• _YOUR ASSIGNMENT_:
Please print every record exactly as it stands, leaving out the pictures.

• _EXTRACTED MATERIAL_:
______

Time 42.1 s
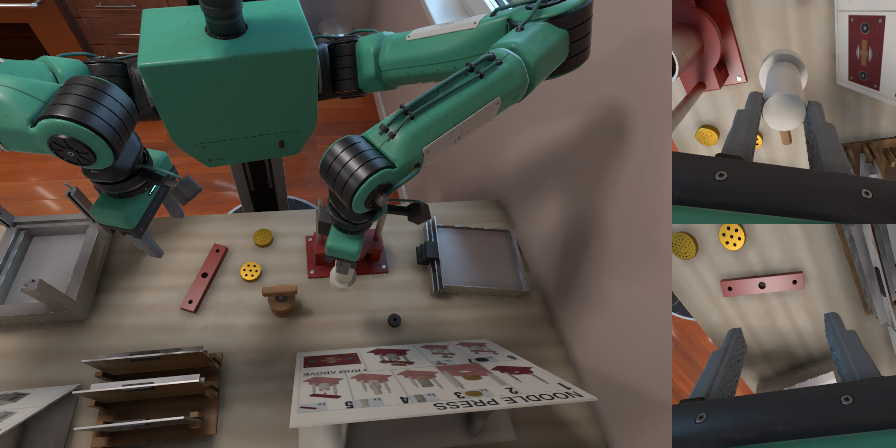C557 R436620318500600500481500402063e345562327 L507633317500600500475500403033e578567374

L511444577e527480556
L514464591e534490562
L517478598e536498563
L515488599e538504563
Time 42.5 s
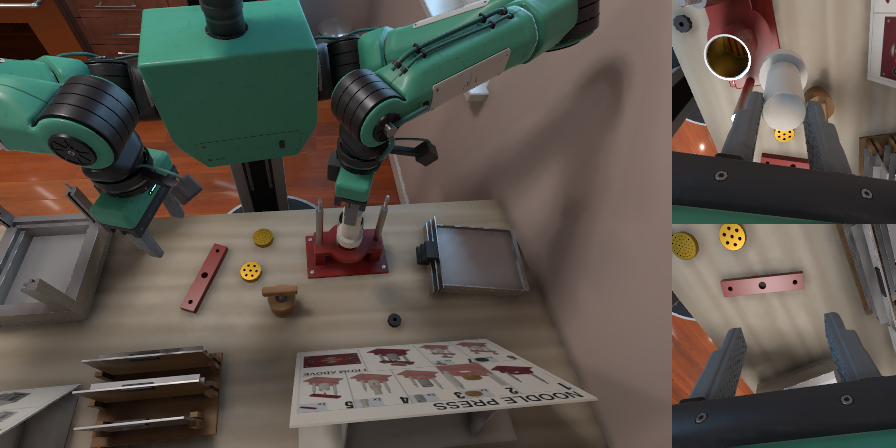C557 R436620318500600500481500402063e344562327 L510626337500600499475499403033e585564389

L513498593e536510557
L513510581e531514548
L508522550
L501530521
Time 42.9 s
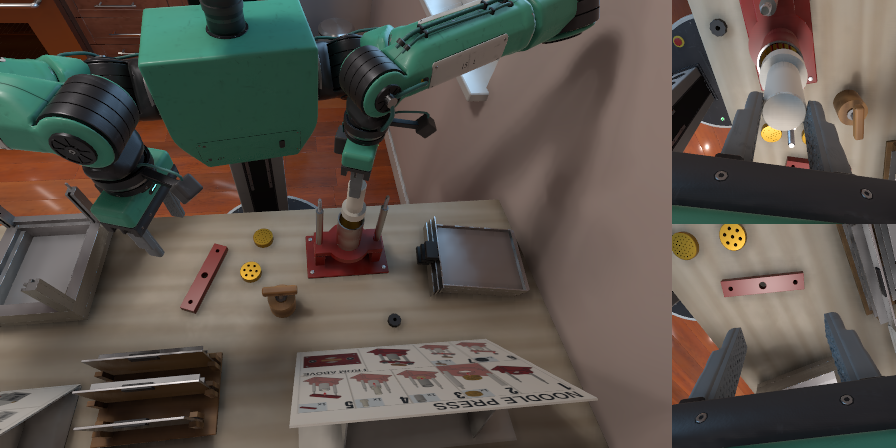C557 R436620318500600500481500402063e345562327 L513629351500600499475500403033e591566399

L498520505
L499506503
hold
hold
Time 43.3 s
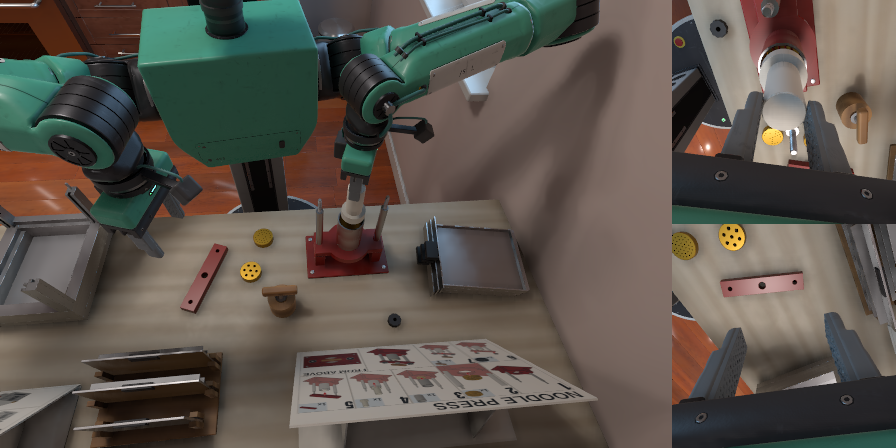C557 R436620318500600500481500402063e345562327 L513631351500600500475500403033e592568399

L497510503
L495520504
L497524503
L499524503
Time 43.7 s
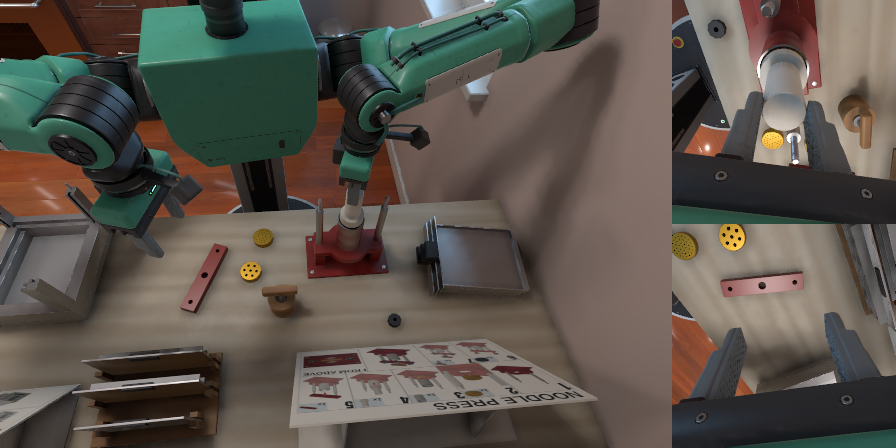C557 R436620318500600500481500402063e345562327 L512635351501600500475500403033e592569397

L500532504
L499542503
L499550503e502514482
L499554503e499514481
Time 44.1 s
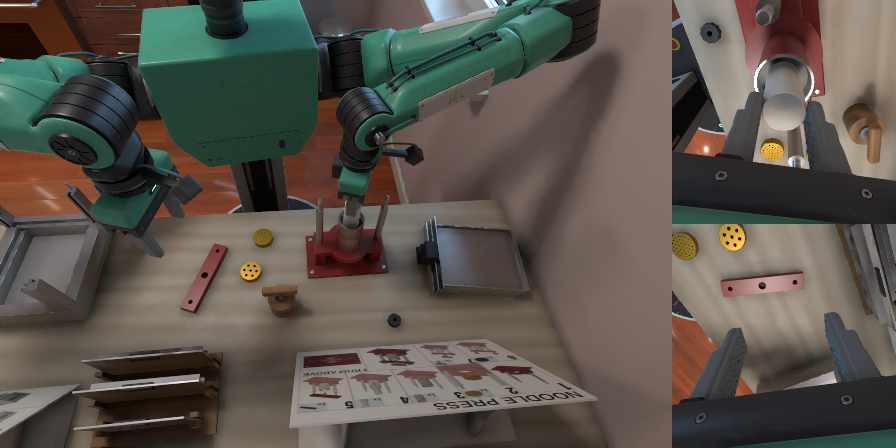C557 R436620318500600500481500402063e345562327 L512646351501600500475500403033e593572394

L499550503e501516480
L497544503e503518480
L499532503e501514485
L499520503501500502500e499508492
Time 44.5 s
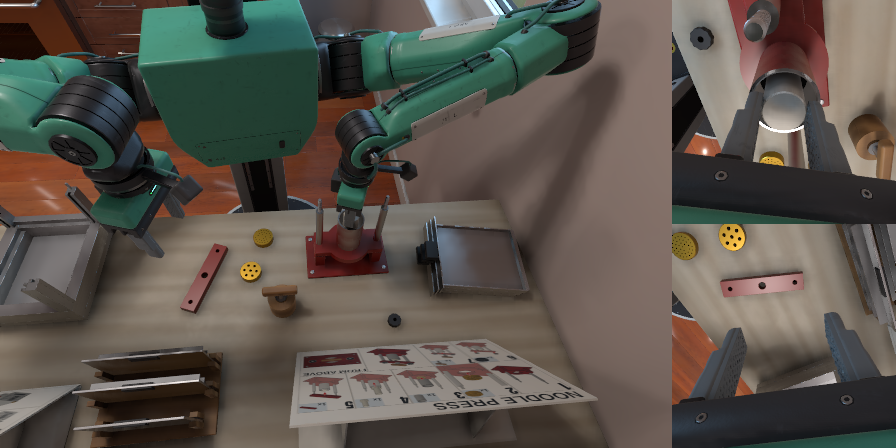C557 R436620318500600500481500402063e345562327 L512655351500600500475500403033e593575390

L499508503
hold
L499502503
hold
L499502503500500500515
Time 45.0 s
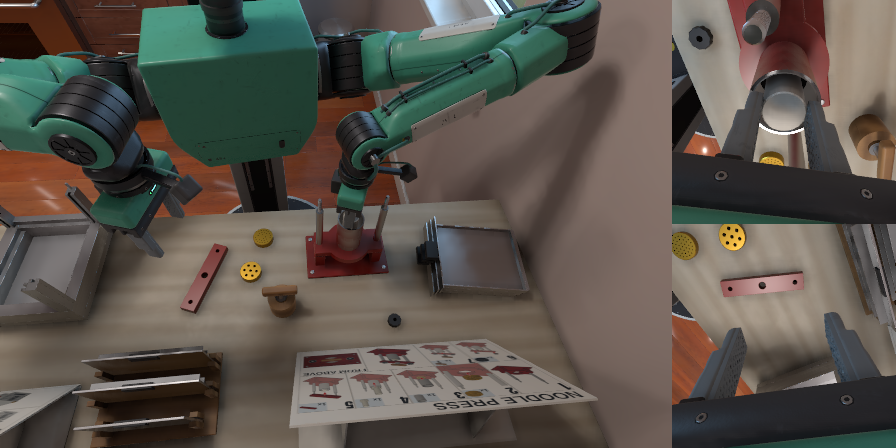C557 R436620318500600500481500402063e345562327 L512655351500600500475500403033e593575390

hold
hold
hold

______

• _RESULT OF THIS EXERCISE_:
Time 42.1 s
C557 R436620318500600500481500402063e345562327 L507633317500600500475500403033e578567374

L511444577e527480556
L514464591e534490562
L517478598e536498563
L515488599e538504563
Time 42.5 s
C557 R436620318500600500481500402063e344562327 L510626337500600499475499403033e585564389

L513498593e536510557
L513510581e531514548
L508522550
L501530521
Time 42.9 s
C557 R436620318500600500481500402063e345562327 L513629351500600499475500403033e591566399

L498520505
L499506503
hold
hold
Time 43.3 s
C557 R436620318500600500481500402063e345562327 L513631351500600500475500403033e592568399

L497510503
L495520504
L497524503
L499524503
Time 43.7 s
C557 R436620318500600500481500402063e345562327 L512635351501600500475500403033e592569397

L500532504
L499542503
L499550503e502514482
L499554503e499514481
Time 44.1 s
C557 R436620318500600500481500402063e345562327 L512646351501600500475500403033e593572394

L499550503e501516480
L497544503e503518480
L499532503e501514485
L499520503501500502500e499508492
Time 44.5 s
C557 R436620318500600500481500402063e345562327 L512655351500600500475500403033e593575390

L499508503
hold
L499502503
hold
L499502503500500500515
Time 45.0 s
C557 R436620318500600500481500402063e345562327 L512655351500600500475500403033e593575390

hold
hold
hold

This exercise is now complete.